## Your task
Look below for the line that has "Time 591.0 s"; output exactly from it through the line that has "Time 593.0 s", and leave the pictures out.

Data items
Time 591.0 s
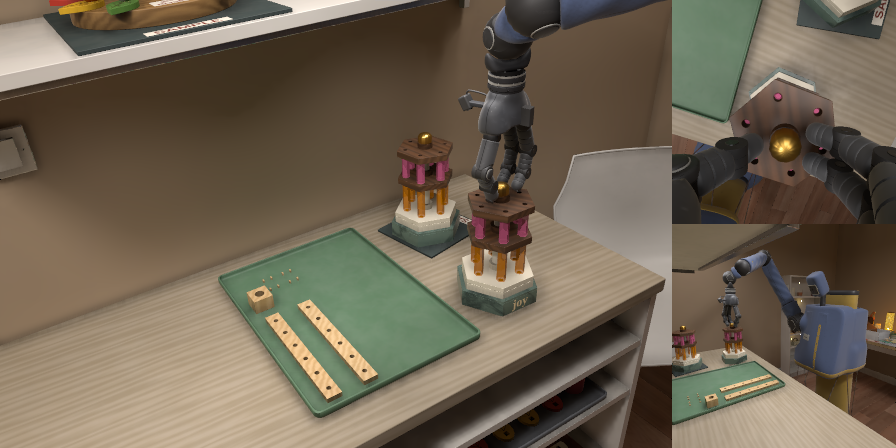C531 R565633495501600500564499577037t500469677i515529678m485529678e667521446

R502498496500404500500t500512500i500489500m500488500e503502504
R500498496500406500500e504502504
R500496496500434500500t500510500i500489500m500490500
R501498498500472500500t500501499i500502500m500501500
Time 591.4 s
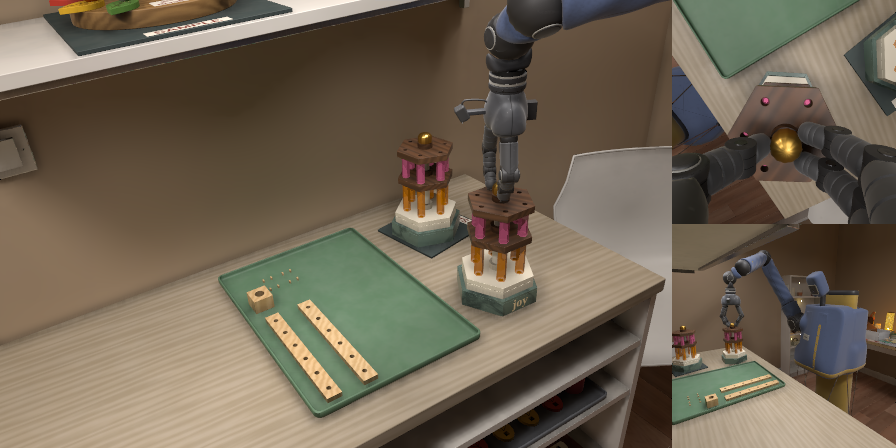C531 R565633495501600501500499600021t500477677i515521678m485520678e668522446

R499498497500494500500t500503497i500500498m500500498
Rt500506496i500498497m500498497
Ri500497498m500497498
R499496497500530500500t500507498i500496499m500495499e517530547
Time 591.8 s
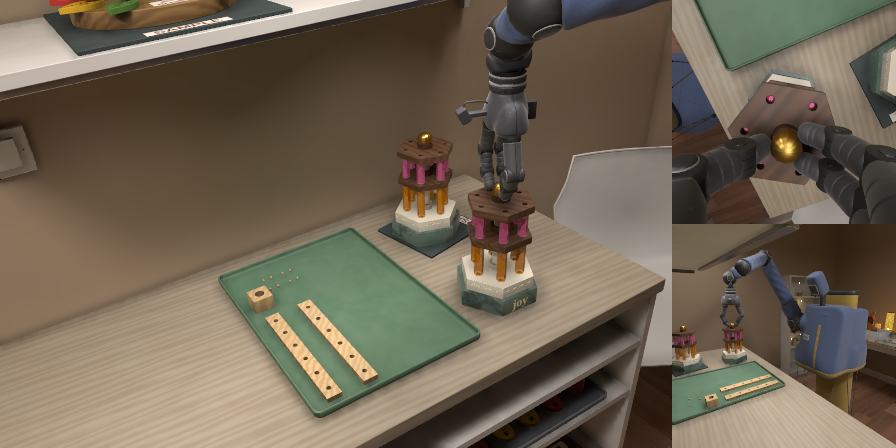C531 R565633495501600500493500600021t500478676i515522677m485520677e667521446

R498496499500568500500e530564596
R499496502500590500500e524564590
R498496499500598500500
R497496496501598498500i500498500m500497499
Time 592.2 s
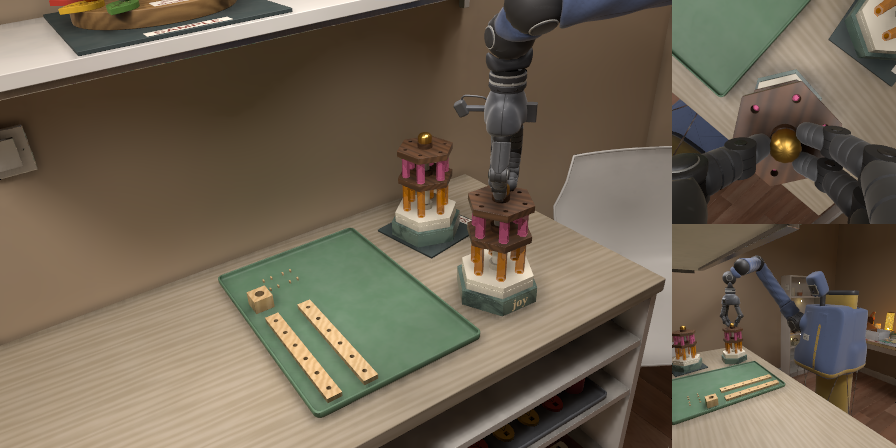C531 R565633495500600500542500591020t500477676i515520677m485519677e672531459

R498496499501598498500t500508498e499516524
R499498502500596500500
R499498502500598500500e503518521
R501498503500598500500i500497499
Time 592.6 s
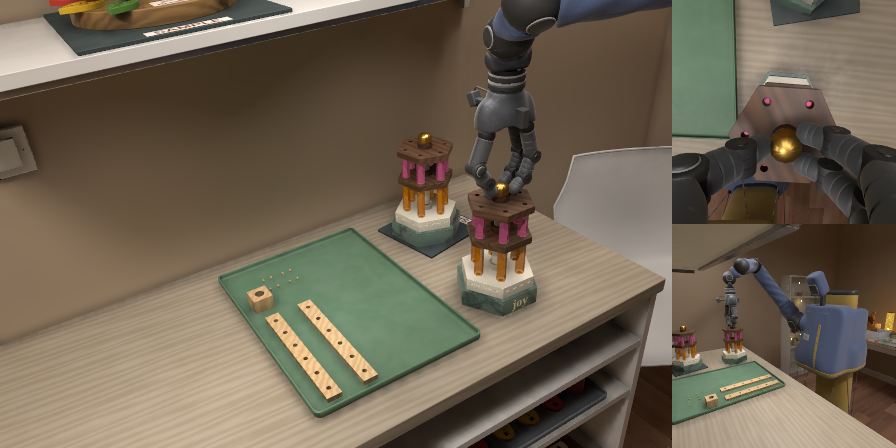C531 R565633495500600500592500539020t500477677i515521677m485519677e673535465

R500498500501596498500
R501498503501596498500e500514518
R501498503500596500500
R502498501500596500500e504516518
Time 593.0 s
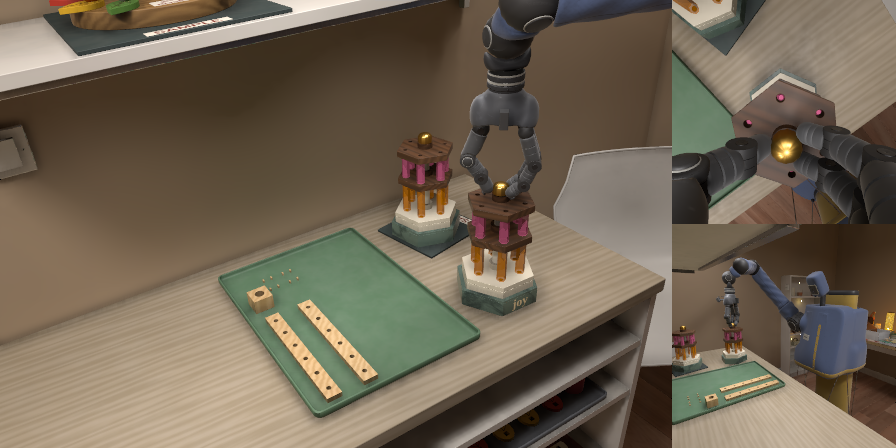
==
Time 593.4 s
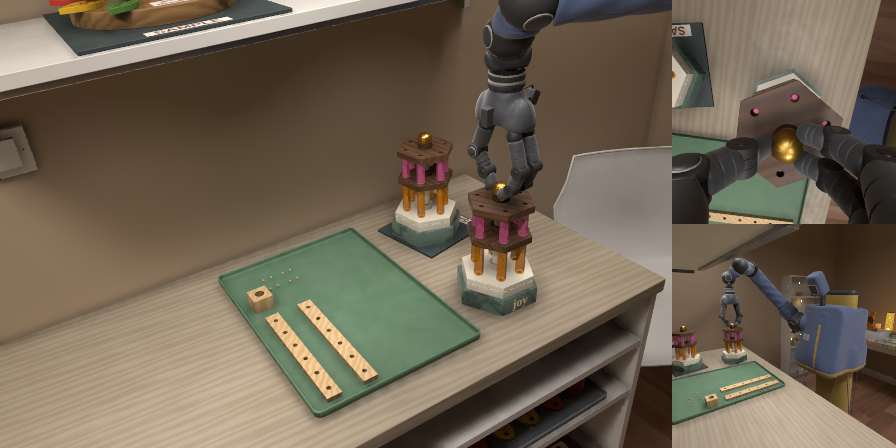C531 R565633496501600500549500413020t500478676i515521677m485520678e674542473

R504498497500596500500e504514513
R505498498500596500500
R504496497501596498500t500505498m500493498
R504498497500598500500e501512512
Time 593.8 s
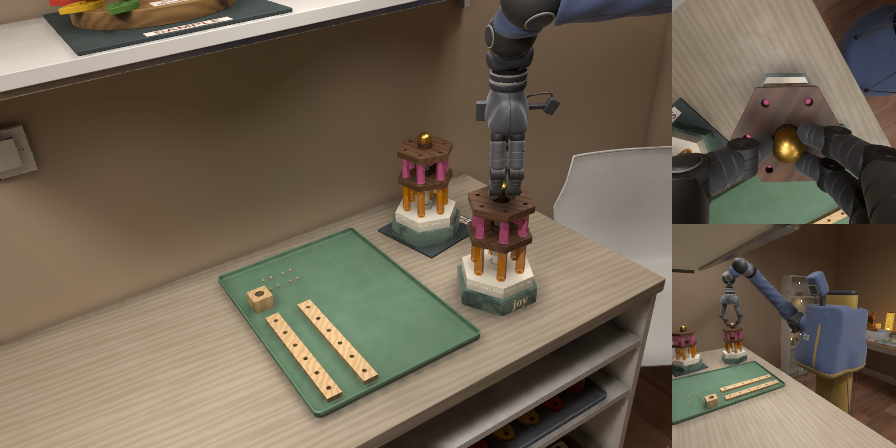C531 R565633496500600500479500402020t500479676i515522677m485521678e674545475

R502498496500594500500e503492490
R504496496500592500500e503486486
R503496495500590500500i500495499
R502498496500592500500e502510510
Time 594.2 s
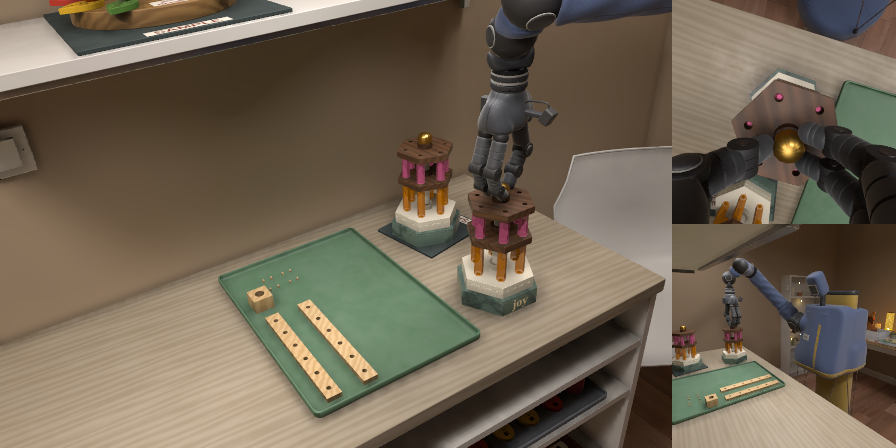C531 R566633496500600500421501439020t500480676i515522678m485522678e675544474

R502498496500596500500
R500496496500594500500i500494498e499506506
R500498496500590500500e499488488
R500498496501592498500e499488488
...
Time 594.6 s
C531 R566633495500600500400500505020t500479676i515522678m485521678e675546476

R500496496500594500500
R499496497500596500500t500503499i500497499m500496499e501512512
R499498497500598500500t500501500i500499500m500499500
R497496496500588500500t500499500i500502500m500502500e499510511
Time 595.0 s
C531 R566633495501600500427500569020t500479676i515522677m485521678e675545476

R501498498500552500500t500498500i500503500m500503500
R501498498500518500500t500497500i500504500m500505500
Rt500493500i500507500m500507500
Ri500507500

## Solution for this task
Time 591.0 s
C531 R565633495501600500564499577037t500469677i515529678m485529678e667521446

R502498496500404500500t500512500i500489500m500488500e503502504
R500498496500406500500e504502504
R500496496500434500500t500510500i500489500m500490500
R501498498500472500500t500501499i500502500m500501500
Time 591.4 s
C531 R565633495501600501500499600021t500477677i515521678m485520678e668522446

R499498497500494500500t500503497i500500498m500500498
Rt500506496i500498497m500498497
Ri500497498m500497498
R499496497500530500500t500507498i500496499m500495499e517530547
Time 591.8 s
C531 R565633495501600500493500600021t500478676i515522677m485520677e667521446

R498496499500568500500e530564596
R499496502500590500500e524564590
R498496499500598500500
R497496496501598498500i500498500m500497499
Time 592.2 s
C531 R565633495500600500542500591020t500477676i515520677m485519677e672531459

R498496499501598498500t500508498e499516524
R499498502500596500500
R499498502500598500500e503518521
R501498503500598500500i500497499
Time 592.6 s
C531 R565633495500600500592500539020t500477677i515521677m485519677e673535465

R500498500501596498500
R501498503501596498500e500514518
R501498503500596500500
R502498501500596500500e504516518
Time 593.0 s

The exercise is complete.